Federal Reserve Chairman Ben Bernanke used a wide-ranging policy speech Tuesday to challenge federal lawmakers to get serious about the nation's "urgent" fiscal challenges, and he offered support for a two-step approach to solving the coming tax hikes and government spending cuts.
Speaking to a gathering of the Economic Club of New York that was meeting in a massive Marriott Marquis hotel conference room that he jokingly referred to as "intimate," Bernanke said, "We will do our best to provide support to the economy," but he added that policymakers needed to take the baton from his institution since “the ability of the Fed to offset headwinds is not infinite."

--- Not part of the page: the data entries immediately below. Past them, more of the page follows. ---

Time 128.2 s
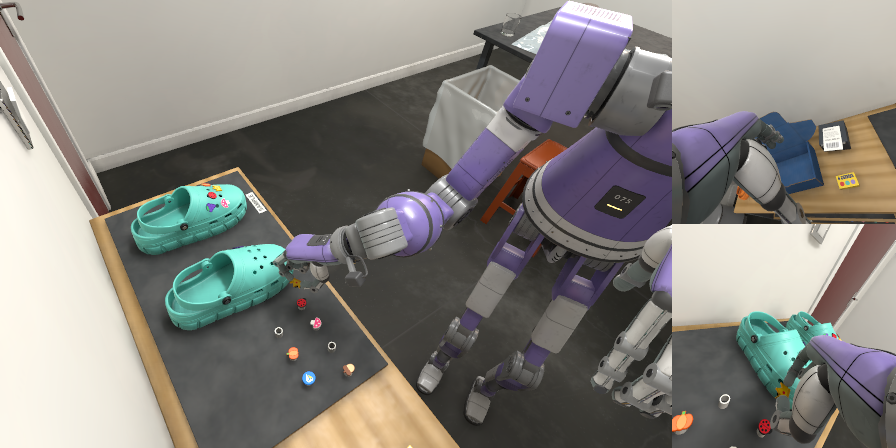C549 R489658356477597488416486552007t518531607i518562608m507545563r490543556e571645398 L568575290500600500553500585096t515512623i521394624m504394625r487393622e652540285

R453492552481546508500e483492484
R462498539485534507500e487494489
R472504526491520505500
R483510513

Bernanke did not exactly come out swinging, and he dedicated the first half of his speech to explaining how the Federal Reserve had “spent a good deal of effort attempting to understand the reasons why the economic recovery has not been stronger."
"The pace of recovery has been slower than the FOMC (Federal Open Market Committee) participants and many others had hoped or anticipated when I spoke here about three years ago,” Bernanke said.
He then proceeded to go over most of the explanations the Fed has provided in the past for that phenomenon, including a slower depressed housing market, overly tight banking standards and the effect on household finances of budget cuts at the local and state level.
Bernanke also suggested that the U.S. economy’s potential growth rate might have taken a hit as a result of the financial crisis, explaining that “slower growth of potential output would help explain why the unemployment rate has declined in the face of relatively modest output gains we have seen during the recovery.”
But the real fireworks came in the second half of his speech, when Bernanke delivered what amounts to his clearest criticism so far of U.S. policymakers' efforts to resolve federal fiscal issues. Bernanke spoke of “two daunting challenges” of avoiding “the so-called fiscal cliff” and then tackling the “urgent issue of longer-run fiscal sustainability.” These challenges, he said, must be addressed in a step-wise fashion, “one step by the start of the new year and the other no later than the spring.”
The two-step approach makes sense, Bernanke explained, since “preventing a sudden and severe contraction in fiscal policy early next year will support the transition of the economy back to full employment; a stronger economy will in turn reduce the deficit and contribute to achieving long-term fiscal sustainability.”
Near the end of his speech and in the question-and-answer session that followed, the Fed head particularly focused on how “uncertainty,” while hardly quantifiable, was the main thing policymakers should try to avoid.
Continuing to push off difficult policy choices will only prolong and intensify these uncertainties,” Bernanke said, asking Congress “to deliver a reasonable solution with a minimum of uncertainty and delay.”
Bernanke even suggested at one point that any kind of forceful deal would be better than no deal at all.
"We'll see what kind of deal comes out," Bernanke said in response to a question, from Harvard University economist Martin Feldstein, about what would happen if negotiations to avoid the fiscal cliff still end up causing deep tax increases.
"You're correct that even if some extreme scenarios are avoided, some plausible scenarios involve relatively contractionary policy. It’s up to Congress and the President to figure out how they want to make the trade-off.”
Asked specifically about uncertainty by another club member, he noted that “thirty years ago, when I was an economics grad student, I wrote my dissertation on how uncertainty affects investment spending … and I concluded it was not a good thing.”
To laughter from the audience, Bernanke concluded: “And they gave me a Ph.D. for that.”